The complete chloroplast genome of Bougainvillea glabra.

Bougainvillea glabra is one of the most popular ornamental and landscaping plants planted in tropical and subtropical regions. The brightly colored bracts, long florescence and strong stress resistance make B. glabra perfect ornamental horticulture plant. Bougainvillea plants have been frequently hybridized, resulting in more than 400 varieties. To investigate the chloroplast genome will help us to understand the biological diversity and stress resistance of Bougainvillea plants better. Here, we report the complete chloroplast genome of B. glabra, which is 154,542 bp in length, including a large single copy (LSC) region of 85,695 bp and a small single copy (SSC) region of 18,077 bp, separated by a pair of identical inverted repeat regions (IRs) of 25,385 bp each. A total of 128 genes were identified, including 83 protein-coding genes, 37 tRNA genes, and 8 rRNA genes. Phylogenetic analysis based on 12 chloroplast genomes showed that B. glabra, accompanied with its sister species B. spectabilis, formed a base clade in Nyctaginaceae which was close to Pisonia aculeata. This study will be helpful for better understanding of the genetic diversity and stress resistance of Bougainvillea plants.

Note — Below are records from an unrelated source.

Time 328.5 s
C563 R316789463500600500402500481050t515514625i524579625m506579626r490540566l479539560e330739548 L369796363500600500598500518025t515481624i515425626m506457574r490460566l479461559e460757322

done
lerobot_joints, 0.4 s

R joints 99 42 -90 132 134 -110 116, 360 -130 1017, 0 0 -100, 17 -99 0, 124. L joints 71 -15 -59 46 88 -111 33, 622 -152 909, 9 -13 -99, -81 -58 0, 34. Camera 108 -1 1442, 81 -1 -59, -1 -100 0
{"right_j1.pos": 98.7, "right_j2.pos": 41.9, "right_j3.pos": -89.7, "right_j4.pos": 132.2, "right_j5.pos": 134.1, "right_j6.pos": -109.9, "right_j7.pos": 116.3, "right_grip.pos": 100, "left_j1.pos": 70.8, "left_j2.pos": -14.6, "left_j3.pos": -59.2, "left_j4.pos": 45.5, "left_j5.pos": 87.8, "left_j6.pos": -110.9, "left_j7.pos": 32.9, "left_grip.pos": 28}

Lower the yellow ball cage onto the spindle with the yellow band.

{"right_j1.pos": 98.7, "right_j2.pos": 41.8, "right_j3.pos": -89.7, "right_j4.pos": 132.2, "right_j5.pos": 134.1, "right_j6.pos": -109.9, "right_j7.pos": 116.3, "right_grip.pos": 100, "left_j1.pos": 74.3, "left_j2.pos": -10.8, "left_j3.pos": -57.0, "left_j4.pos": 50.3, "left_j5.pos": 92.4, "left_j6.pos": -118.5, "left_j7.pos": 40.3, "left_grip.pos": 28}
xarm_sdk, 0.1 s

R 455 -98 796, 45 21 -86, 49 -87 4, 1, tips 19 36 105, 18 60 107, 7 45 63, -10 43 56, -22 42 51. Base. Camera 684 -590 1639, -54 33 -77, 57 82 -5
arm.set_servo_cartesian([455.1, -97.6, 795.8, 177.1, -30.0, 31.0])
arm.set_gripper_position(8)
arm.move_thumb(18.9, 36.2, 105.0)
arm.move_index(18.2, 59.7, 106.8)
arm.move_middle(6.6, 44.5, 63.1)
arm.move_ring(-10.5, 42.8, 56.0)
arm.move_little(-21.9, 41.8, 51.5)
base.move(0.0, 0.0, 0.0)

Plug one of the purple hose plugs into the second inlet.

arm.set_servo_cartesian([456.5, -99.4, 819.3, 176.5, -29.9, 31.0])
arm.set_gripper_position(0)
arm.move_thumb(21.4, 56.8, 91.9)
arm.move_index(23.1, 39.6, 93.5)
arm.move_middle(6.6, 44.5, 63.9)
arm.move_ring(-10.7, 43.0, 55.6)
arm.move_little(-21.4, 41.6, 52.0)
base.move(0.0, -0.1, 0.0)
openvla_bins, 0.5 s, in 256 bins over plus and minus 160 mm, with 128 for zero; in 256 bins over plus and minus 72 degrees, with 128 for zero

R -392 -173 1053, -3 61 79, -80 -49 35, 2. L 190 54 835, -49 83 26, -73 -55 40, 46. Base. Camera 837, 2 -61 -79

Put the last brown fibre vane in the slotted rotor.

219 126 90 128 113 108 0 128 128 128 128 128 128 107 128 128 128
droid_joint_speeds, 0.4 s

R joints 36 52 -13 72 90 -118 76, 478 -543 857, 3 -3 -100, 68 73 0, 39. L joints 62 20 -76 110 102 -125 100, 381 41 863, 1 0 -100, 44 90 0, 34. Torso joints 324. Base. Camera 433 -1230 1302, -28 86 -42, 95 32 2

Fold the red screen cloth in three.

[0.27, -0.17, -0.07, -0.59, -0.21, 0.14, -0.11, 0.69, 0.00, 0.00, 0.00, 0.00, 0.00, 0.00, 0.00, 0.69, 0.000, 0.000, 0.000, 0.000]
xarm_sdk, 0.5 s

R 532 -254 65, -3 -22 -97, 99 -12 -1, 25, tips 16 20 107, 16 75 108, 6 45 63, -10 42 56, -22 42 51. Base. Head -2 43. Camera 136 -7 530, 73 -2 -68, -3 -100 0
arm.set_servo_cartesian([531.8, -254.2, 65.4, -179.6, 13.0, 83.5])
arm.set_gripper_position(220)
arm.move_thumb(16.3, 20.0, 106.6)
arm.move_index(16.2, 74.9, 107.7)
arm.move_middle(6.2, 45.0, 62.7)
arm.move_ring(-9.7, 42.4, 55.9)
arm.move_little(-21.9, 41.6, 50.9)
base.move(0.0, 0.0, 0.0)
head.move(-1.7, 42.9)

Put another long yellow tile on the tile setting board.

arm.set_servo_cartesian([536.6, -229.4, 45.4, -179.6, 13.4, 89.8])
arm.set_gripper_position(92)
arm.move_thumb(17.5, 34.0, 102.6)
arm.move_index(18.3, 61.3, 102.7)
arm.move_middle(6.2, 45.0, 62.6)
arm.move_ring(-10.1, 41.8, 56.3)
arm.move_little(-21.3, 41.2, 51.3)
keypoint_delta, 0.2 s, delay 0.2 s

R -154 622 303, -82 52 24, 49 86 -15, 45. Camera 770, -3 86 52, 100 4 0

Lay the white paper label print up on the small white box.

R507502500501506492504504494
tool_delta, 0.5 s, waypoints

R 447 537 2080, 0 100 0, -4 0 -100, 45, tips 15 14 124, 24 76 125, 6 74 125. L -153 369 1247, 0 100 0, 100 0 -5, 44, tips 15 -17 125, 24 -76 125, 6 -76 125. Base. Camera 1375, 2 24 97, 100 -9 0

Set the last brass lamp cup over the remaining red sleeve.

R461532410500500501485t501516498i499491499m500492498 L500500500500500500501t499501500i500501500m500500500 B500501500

The genus Bougainvillea, which is originated from Amazonian rainforests in South America, contains important ornamental and landscaping plants that are widely distributed in tropical and subtropical areas (Abarca-Vargas and Petricevich 2018). Only four species out of 18 in this genus were well studied: B. buttiana, B. glabra, B. spectabilis, and B. peruviana (Zhou et al. 2011). In Africa, the extracts of B. glabra are used to treat intestinal disorder, inflammation related cases and pain reliever (Ogunwande et al. 2019). In addition, B. glabra has gorgeous colored bracts, long florescence and strong stress resistance, which make it high valuable in urban landscape greening and ornamental horticulture (Tsai et al. 2005). Due to its commercialization, the Bougainvillea plants were hybridized frequently, resulting in more than 400 varieties, the genetic background of which are complex (Zhao et al. 2019). Chloroplasts are important for plant interactions with the environment (heat, drought, salt, light, etc.) and chloroplast genome sequence is also helpful to understand biological diversity (Daniell et al. 2016). Here, we report the complete chloroplast genome of B. glabra, which will be useful to understand the biological diversity and stress resistance of Bougainvillea species, accompanied with recently reported B. spectabilis chloroplast genome (Wang et al. 2019; Yao et al. 2019).

The sample of B. glabra was collected from the botanical garden of Hainan Normal University, Haikou, China (100°20′35.63″E, 19°59′46.72″N). The voucher specimen is stored in the herbarium of Hainan Normal University (specimen no. 19HNNU0722). Chloroplasts were isolated from 30 g of fresh leaves by gradient centrifugation on Percoll. Then, chloroplast genomic DNA were extracted using SDS method. A 350 bp DNA library was constructed and then sequenced PE-150 bp on Illumina NovaSeq 6000 platform. A total of 2.3 GB clean data were generated. Complete chloroplast genome of B. glabra was assembled by SOAPdenovo 2.04. Assembled chloroplast genome was annotated using online tool CPGAVAS (http://www.herbalgenomics.org/cpgavas/) (Shi et al. 2019).

The complete chloroplast genome of B. glabra (GenBank Accession MN888961) has a circular DNA of 154,542 bp with GC content of 35.19%. It has a large single copy (LSC) region of 85,695 bp and a small single copy (SSC) region of 18,077 bp, separated by a pair of identical inverted repeat regions (IRs) of 25,385 bp each. In addition, we annotated 128 genes, including 83 protein-coding genes, 37 tRNA genes, and 8 rRNA genes.

To reveal the phylogenetic position of B. glabra, a maximum-likelihood (ML) phylogenetic tree was constructed using 12 complete chloroplast genome sequences, including B. glabra, 9 Caryophyllales species and two Buxaceae outgroups (Buxus microphylla and Pachysandra terminalis). All sequences were download from GenBank under corresponding accessions and were aligned using MAFFT v7.455 (Katoh and Standley 2013). The ML tree was produced by RAxML (Stamatakis 2014) using 1000 bootstrap replicates. The phylogenetic tree showed that B. glabra, accompanied with B. spectabilis, formed a base clade in Nyctaginaceae which was close to Pisonia aculeata (Figure 1). The complete chloroplast genome of B. glabra will help to study the genetic diversity and stress resistance of Bougainvillea plants.

Figure 1.

Phylogenetic analysis of 10 species from Caryophyllales and two outgroups based on complete chloroplast genome sequences by RAxML. Bootstrap was set to 1000.